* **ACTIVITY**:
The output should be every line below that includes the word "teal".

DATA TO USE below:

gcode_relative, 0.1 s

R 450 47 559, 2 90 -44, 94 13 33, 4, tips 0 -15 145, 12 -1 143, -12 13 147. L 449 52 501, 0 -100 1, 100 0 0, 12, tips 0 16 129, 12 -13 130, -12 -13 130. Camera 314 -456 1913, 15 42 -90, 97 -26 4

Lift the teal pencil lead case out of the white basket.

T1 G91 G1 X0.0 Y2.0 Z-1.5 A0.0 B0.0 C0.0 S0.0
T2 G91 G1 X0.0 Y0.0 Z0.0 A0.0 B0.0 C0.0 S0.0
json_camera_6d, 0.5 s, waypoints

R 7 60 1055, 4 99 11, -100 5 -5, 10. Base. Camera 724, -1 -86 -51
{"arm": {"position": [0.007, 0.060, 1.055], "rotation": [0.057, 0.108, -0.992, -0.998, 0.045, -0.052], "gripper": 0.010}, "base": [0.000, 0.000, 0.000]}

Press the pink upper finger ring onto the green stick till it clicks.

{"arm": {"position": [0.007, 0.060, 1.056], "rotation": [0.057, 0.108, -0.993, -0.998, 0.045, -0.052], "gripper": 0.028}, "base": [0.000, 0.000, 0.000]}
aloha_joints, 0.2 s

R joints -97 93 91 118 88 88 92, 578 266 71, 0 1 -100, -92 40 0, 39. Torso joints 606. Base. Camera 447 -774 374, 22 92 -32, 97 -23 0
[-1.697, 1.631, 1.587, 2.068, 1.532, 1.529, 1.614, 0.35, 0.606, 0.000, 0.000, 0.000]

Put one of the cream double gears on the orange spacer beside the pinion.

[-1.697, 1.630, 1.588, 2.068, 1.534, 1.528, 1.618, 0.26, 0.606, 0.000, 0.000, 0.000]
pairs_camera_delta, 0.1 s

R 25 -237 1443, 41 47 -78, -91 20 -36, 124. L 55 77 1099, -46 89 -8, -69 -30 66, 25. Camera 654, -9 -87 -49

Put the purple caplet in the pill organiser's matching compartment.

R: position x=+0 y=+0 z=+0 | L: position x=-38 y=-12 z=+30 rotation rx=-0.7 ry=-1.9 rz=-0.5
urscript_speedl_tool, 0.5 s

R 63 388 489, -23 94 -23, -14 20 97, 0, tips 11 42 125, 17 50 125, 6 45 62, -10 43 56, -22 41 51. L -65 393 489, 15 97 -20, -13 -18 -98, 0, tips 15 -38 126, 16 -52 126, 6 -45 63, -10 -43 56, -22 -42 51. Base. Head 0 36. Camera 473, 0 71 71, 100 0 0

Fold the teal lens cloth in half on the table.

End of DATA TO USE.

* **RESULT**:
Lift the teal pencil lead case out of the white basket.
Fold the teal lens cloth in half on the table.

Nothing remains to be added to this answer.